[EMAIL PROTECTED] wrote:
>
> Ex2:
> a: [""]
> b: copy a
> change/only a "x"
> a
> b
>
> >> a: [""]
> == [""]
> >> b: copy a
> == [""]
> >> change/only a "x"
> == []
> >> a
> == ["x"]
> >> b
> == [""]
> You see, that by changing A we didn't change it's copy B.
>
> Ex3:
> a: [""]
> b: copy a
> insert first a "x"
> a
> b
>
> Results:
> >> a: [""]
> == [""]
> >> b: copy a
> == [""]
> >> insert first a "x"
> == ""
> >> a
> == ["x"]
> >> b
> == ["x"]
>
> Now, even B looks changed. How did I manage to do it?
>
Because you used 'copy without the /deep refinement. The difference
is that 'copy by default only copies the sequence of its argument
series and returns a series referencing that sequence. After the
first two lines of Ex3, we can model the state of affairs as:
a -> {{block! 1 *}}
|
V
<< * >>
|
V
{{string! 1 *}}
^ |
| V
| <<>>
<< * >>
^
|
b -> {{block! 1 *}}
The sequence under a's value is a single string reference. The
sequence under b's value is a copy, so it refers to the same string.
The expression
first a
evaluates to another reference to that same string, which is passed
to 'insert. Modifying that string (via any reference to it) has the
side effect on ALL references to the same string.
>> a: [""]
== [""]
>> b: copy a
== [""]
>> same? a b
== false
Because they're different blocks, but...
>> same? first a first b
== true
Becuase both blocks refer to the same string.

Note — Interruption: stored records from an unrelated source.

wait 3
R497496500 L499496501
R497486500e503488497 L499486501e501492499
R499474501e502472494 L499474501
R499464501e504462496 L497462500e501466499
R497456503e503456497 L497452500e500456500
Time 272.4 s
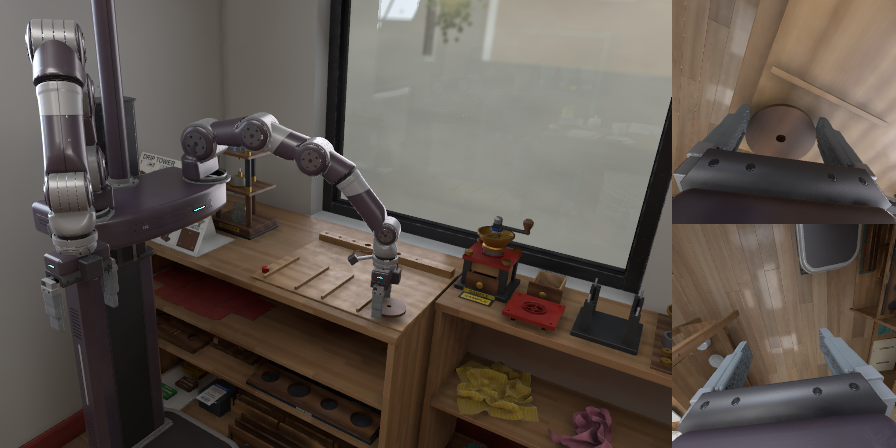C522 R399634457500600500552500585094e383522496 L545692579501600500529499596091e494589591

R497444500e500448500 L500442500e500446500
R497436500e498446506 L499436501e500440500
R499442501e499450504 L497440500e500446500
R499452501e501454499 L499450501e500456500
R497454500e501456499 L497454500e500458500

>> append first a "now you see it!"
== "now you see it!"
>> a
== ["now you see it!"]
>> b
== ["now you see it!"]
Now, using deep copying...
>> a: [""]
== [""]
>> b: copy/deep a
== [""]
>> same? a b
== false
>> same? first a first b
== false
A different block, referring to a different string.
>> append first a "now you don't!"
== "now you don't!"
>> a
== ["now you don't!"]
>> b
== [""]
-jn-